Following are the three steps involved in establishing the connection using the 3-way handshake process in TCP:
  1. The client sends the SYN to the server: When the client wants to connect to the server. It sets the 'SYN' flag as 1 and sends the message to the server. The message has also some additional information like the sequence number(any random 32 bits number), the ACK is set here to 0, the window size, and the maximum segment size. For Example, if the window size is 2000 bits, and the maximum segment size is 200 bits then a maximum of 10 data segments (2000/200 = 10) can be transmitted in the connection.
  2. The server replies with the SYN and the ACK to the client: After receiving the client's synchronization request, the server sends an acknowledge to the client by setting the ACK flag to '1'. The acknowledgement number of the ACK is one more than the received sequence number. For Example, if the client has sent the SYN with sequence number = 1000, then the server will send the ACK with acknowledgement number = 10001. Also, the server sets the SYN flag to '1' and sends it to the client, if the server also wants to establish the connection. The sequence number used here for the SYN will be different from the client's SYN. The server also advertises its window size and maximum segment size to the client. After completion of this step, the connection is established from the client to the server-side.
  3. The client sends the ACK to the server: After receiving the SYN from the server, the client sets the ACK flag to '1' and sends it with an acknowledgement number 1 greater than the server's SYN sequence number to the client. Here, the SYN flag is kept '0'. After completion of this step, the connection is now established from the server to the client-side also. After the connection is being established, the minimum of the sender's and receiver's maximum segment size is taken under consideration for data transmission.
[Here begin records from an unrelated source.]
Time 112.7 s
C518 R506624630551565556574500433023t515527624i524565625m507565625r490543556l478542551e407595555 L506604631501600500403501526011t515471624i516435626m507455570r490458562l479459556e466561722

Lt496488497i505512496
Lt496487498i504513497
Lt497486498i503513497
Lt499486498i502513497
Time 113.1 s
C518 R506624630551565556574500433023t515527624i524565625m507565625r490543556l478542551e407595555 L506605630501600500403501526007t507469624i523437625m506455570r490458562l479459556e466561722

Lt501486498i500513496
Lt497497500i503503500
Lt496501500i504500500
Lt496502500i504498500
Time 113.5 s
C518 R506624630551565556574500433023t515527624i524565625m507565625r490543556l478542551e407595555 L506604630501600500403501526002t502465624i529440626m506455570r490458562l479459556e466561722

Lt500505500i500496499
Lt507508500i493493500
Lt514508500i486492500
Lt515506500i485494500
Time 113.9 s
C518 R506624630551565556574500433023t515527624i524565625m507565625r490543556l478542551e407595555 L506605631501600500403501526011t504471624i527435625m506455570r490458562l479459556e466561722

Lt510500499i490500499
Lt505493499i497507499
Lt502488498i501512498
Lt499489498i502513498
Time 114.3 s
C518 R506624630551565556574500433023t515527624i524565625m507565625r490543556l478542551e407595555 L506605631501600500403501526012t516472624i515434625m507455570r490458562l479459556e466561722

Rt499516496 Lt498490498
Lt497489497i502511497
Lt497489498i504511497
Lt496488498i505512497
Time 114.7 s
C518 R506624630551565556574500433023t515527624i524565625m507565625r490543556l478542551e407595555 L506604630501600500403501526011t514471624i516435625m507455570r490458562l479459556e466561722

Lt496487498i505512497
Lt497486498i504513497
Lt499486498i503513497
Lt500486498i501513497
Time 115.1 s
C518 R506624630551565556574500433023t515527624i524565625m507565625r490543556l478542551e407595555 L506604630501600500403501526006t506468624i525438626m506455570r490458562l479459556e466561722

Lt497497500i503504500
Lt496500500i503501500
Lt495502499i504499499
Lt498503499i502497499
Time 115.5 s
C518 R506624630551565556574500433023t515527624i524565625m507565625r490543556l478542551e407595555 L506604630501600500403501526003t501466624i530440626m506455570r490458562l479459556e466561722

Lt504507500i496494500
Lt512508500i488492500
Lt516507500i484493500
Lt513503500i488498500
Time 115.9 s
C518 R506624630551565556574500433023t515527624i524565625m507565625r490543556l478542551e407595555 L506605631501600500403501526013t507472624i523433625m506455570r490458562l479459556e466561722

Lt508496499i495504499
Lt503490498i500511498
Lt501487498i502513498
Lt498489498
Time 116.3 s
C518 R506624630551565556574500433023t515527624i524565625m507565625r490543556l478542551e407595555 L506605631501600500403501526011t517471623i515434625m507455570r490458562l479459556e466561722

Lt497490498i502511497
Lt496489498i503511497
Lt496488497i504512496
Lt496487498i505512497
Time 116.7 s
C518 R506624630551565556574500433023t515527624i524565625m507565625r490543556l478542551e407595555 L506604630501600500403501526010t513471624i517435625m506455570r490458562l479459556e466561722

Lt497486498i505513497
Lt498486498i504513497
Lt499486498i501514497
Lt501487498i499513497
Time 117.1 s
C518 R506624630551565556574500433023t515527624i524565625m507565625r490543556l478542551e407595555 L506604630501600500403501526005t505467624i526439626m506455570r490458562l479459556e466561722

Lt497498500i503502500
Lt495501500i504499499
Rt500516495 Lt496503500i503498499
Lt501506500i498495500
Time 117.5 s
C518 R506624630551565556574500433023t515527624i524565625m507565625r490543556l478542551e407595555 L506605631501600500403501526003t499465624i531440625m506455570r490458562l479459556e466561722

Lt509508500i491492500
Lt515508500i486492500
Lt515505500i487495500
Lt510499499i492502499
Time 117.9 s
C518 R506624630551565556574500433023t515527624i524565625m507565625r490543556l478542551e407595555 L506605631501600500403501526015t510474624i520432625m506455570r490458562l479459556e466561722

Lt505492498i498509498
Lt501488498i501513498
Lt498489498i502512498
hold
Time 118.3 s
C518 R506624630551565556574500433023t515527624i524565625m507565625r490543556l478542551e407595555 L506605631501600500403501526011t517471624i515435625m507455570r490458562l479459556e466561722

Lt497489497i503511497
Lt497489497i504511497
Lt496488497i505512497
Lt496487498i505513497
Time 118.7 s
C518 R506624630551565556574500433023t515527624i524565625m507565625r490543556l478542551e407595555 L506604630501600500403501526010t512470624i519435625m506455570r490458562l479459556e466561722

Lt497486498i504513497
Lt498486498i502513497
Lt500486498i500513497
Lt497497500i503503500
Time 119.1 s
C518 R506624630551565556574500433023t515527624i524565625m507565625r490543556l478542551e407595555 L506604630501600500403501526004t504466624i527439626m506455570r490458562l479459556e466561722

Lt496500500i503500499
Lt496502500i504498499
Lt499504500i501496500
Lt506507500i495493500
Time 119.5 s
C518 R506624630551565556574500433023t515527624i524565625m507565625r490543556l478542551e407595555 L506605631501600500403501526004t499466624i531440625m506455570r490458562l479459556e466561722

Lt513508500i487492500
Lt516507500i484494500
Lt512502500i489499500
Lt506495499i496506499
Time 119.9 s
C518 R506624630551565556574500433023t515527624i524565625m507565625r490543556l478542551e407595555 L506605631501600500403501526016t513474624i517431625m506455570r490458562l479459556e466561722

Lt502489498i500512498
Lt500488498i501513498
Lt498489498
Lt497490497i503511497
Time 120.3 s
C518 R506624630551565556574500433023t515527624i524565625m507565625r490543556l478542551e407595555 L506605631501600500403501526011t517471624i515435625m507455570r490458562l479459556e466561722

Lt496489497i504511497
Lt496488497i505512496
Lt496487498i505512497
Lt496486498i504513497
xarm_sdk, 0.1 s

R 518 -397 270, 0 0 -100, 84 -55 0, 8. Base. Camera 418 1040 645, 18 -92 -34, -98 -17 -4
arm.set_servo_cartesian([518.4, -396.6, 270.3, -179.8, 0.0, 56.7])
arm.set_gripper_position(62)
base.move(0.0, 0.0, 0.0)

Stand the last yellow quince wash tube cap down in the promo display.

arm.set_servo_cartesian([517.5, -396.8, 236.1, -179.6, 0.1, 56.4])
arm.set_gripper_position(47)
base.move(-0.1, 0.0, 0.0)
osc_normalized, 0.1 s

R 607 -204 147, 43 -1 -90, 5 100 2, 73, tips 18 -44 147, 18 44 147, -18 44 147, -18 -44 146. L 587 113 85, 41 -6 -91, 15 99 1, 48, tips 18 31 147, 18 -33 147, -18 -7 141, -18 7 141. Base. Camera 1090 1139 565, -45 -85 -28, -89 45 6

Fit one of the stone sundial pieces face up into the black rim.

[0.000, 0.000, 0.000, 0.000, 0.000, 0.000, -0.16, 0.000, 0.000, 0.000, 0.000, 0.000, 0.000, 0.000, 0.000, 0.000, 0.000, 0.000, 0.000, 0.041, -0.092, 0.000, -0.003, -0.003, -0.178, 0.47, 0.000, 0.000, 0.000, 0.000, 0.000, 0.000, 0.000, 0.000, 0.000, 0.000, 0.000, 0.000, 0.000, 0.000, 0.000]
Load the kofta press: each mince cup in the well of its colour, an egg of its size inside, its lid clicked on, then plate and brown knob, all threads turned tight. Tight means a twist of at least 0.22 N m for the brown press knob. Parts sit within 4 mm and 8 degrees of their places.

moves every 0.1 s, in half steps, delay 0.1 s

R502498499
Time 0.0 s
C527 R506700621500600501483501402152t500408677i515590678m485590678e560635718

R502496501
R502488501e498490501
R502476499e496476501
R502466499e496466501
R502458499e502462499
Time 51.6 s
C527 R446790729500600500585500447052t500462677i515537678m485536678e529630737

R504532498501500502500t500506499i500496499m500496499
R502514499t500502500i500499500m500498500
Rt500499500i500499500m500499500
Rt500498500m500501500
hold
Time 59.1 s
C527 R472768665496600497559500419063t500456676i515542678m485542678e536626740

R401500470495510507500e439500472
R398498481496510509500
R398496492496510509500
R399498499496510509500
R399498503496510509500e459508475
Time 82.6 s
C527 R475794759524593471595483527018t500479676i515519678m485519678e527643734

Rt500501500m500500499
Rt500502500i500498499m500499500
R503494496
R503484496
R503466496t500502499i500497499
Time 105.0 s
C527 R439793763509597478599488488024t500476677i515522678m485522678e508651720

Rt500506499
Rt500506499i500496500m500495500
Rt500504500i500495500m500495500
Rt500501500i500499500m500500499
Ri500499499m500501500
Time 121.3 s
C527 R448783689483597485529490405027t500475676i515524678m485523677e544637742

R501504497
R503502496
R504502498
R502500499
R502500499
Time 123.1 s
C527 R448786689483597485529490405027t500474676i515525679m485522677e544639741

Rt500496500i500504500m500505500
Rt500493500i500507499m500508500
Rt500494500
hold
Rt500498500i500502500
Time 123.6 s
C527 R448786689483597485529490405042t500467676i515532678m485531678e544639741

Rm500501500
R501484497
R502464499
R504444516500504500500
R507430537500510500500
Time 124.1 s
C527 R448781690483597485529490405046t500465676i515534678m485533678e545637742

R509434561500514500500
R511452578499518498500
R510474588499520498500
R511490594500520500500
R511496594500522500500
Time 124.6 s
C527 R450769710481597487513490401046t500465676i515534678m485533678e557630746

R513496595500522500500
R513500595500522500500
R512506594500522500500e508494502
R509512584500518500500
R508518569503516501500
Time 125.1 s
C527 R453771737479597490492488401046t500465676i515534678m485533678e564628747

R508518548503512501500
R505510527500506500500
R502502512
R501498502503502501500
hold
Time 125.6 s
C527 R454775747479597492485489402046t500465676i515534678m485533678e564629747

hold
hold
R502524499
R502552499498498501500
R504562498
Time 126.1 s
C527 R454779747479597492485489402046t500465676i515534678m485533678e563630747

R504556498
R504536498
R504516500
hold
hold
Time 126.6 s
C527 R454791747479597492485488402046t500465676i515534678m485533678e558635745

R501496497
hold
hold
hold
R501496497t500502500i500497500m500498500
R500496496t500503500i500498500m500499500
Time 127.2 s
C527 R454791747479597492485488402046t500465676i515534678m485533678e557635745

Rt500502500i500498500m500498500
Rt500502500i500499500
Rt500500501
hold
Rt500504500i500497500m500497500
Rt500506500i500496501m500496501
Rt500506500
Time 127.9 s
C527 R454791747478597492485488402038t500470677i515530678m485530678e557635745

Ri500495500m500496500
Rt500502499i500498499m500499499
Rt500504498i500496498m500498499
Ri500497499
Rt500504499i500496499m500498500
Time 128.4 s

Below is the pictorial representation of the connection termination using the 3-way handshake process.

Following are the three steps involved in terminating the connection using the 3-way handshake process in TCP:
  1. The client sends the FIN to the server: When the client wants to terminate the connection. It sets the FIN flag as '1' and sends the message to the server with a random sequence number. Here, the ACK is set to 0.
  2. The server replies with the FIN and the ACK to the client: After receiving the client's termination request, the server sends an acknowledge to the client by setting the ACK flag to '1'. The acknowledgement number of the ACK is one more than the received sequence number. For Example, if the client has sent the FIN with sequence number = 1000, then the server will send the ACK with acknowledgement number = 10001. Also, the server sets the FIN flag to '1' and sends it to the client, if the server also wants to terminate the connection. The sequence number used here for the FIN will be different from the client's FIN. After completion of this step, the connection is terminated from the client to the server-side.
  3. The client sends the ACK to the server: After receiving the FIN from the server, the client sets the ACK flag to '1' and sends it with an acknowledgement number 1 greater than the server's FIN sequence number to the client. Here, the FIN flag is kept '0'. After completion of this step, the connection is now terminated from the server to the client-side also.

This is all about the 3-way handshake process and its steps that are used in the TCP protocol. Hope you learned something new today. That's it for this blog.